今回のお話は「アメリカンウイスキー」について!!

 

アメリカで作られているウイスキーというとバーボン。

むしろバーボン以外のウイスキーがなかなか思い浮かばないかもしれません。

 

もしかしたらバーボンもウイスキーだったのと思う方もいらっしゃるかもしれません。

 

ただ実は『バーボン』もアメリカンウイスキーの一角

アメリカンウイスキーにはもっとたくさんの種類があります!!

 

今回はそのアメリカンウイスキーについて掘り進めていこうと思います!!

 

目次

アメリカンウイスキーとは?

 

アメリカンウイスキーと聞いてあまりピンとこない方が多いと思います。

アメリカンウイスキーとは、アメリカで造られたウイスキーのこと。

そしてアメリカンウイスキーと呼ぶための定義が法律(連邦アルコール法)で決められています。

アメリカンウイスキーとは

『穀物を原料に190プルーフ(アルコール度数95%)以下で蒸留し、オーク樽で熟成(コーンウイスキーは必要なし)80プルーフ以上でボトリングしたもの』

と定義されています。

つまり、

アメリカンウイスキーの定義
  • 穀物が原料
  • アルコール度数95%以下で蒸留すること
  • オーク製の樽で熟成させること(コーンウイスキーは必要なし)
  • 40%以上でボトリングされたもの

これがアメリカンウイスキーの定義です。

まず、「ウイスキー」であるからには、穀物原料であることが大前提となります。

果物やサトウキビなどを使ったら「ウイスキー」ではありません。

ただ原料はコーンのみでも、大麦麦芽や小麦を混ぜても、またそば粉やキヌアなどで作ってもウイスキーと呼ぶことはできます。

 

そしてアルコール度数95%以下で蒸留しないと、アメリカンウイスキーと呼ぶことはできません。

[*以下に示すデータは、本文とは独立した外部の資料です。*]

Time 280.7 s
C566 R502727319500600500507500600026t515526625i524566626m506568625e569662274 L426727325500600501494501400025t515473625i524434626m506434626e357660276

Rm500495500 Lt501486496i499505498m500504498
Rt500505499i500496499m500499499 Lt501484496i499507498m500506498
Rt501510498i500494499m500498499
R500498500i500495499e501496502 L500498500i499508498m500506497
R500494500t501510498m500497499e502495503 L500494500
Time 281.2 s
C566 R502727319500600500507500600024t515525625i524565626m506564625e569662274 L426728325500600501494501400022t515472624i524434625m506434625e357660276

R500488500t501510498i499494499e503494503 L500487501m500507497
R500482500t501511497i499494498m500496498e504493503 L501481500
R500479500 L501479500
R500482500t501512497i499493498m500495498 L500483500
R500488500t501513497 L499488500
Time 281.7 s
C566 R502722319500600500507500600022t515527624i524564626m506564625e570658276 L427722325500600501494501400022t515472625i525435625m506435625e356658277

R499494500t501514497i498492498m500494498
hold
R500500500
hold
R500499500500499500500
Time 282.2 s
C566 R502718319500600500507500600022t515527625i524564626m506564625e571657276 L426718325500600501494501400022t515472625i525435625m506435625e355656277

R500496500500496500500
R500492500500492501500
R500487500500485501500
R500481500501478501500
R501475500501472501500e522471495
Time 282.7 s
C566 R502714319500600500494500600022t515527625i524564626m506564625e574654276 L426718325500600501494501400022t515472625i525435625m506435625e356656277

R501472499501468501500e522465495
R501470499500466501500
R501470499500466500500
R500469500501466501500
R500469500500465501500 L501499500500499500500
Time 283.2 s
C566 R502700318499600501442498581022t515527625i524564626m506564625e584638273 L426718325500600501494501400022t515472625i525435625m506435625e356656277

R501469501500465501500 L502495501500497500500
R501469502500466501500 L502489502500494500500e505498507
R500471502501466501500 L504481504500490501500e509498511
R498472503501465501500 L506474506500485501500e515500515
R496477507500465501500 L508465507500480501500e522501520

アルコール度数95%以上では、最低限の原料由来のフレーバーを残すことができないそう。

なので蒸留するときのアルコール度数にも決まりがあります。

 

また、スコッチウイスキーと同じように熟成するときは、オーク製の樽で熟成させる必要があります

ところが、スコッチウイスキーのように「3年以上熟成させなくてはいけない」といった熟成期間の決まりはありません

つまり、1日でも数時間でもオーク製の樽に詰めて「熟成」させればウイスキーとしてリリースすることはできます。

 

しかし、バーボンなどの多くのアメリカンウイスキーは、スコッチのように「カラメル添加」が許されていません。

そのため、1日や数時間では、ほぼ透明なお酒となります。

また4年未満では熟成年数を記載しなくてはいけないというルールがあります。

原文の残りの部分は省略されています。